Supported by A start-up grant from Thomas Jefferson University; and National Cancer Institute Grant, CA162201

Correspondence to: Hushan Yang, PhD, Division of Population Science, Department of Medical Oncology, Kimmel Cancer Center, Thomas Jefferson University, 111 S 11^th St, Philadelphia, PA 19107, United States. hushan.yang@jefferson.edu

Telephone: +1- 215-5036521 Fax: +1-215-5039506

Received: September 28, 2013
Revised: January 8, 2014
Accepted: March 6, 2014
Published online: April 21, 2014

Abstract

Colorectal cancer (CRC) has an apparent hereditary component, as evidenced by the well-characterized genetic syndromes and family history associated with the increased risk of this disease. However, in a large fraction of CRC cases, no known genetic syndrome or family history can be identified, suggesting the presence of “missing heritability” in CRC etiology. The genome-wide association study (GWAS) platform has led to the identification of multiple replicable common genetic variants associated with CRC risk. These newly discovered genetic variations might account for a portion of the missing heritability. Here, we summarize the recent GWASs related to newly identified genetic variants associated with CRC risk and clinical outcome. The findings from these studies suggest that there is a lack of understanding of the mechanism of many single nucleotide polymorphisms (SNPs) that are associated with CRC. In addition, the utility of SNPs as prognostic markers of CRC in clinical settings remains to be further assessed. Finally, the currently validated SNPs explain only a small fraction of total heritability in complex-trait diseases like CRC. Thus, the “missing heritability” still needs to be explored further. Future epidemiological and functional investigations of these variants will add to our understanding of CRC pathogenesis, and may ultimately lead to individualized strategies for prevention and treatment of CRC.
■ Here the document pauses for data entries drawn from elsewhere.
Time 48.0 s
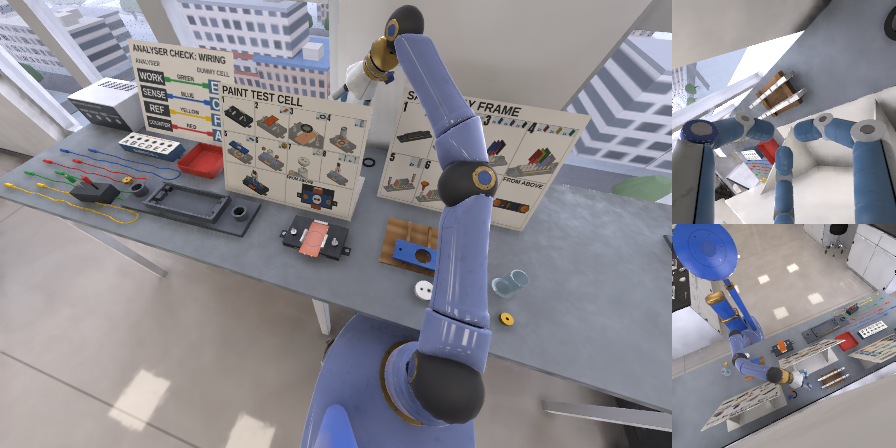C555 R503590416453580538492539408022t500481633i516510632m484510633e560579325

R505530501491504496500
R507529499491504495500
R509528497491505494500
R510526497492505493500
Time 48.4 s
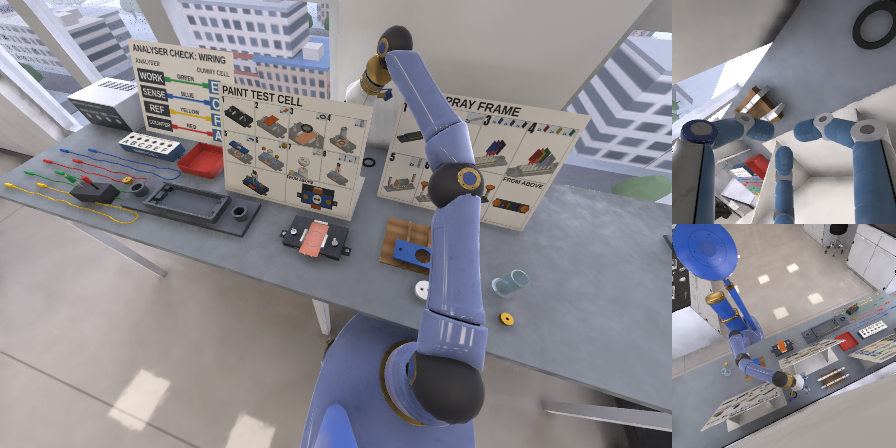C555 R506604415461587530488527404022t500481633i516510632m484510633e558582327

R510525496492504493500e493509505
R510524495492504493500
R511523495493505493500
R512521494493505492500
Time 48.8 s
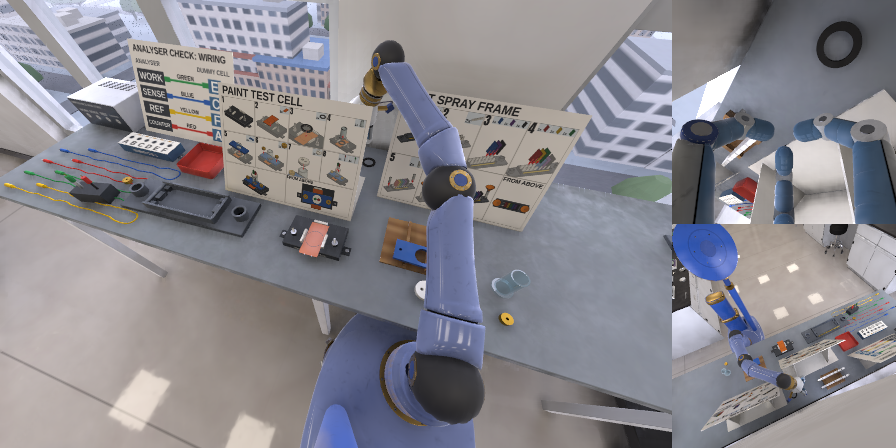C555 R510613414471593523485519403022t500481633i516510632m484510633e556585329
Keywords: Colorectal cancer, Genome-wide association study, Single nucleotide polymorphism, Signal transduction pathways, Cell cycle control, Gene desert, Genome instability

Core tip: This review covers the recent advances in genome-wide association studies (GWASs) that have identified genetic variants associated with an altered risk of colorectal cancer (CRC). In this review, we summarize single nucleotide polymorphisms (SNPs) located in or near genes that play crucial roles in signal transduction pathways, genome stability, cell cycle control, and gene expression and regulation. SNPs that are found in gene desert regions are also discussed. The relationship between genetic variations and clinical outcomes in CRC is presented from epidemiological studies that have identified SNPs with methods other than GWASs.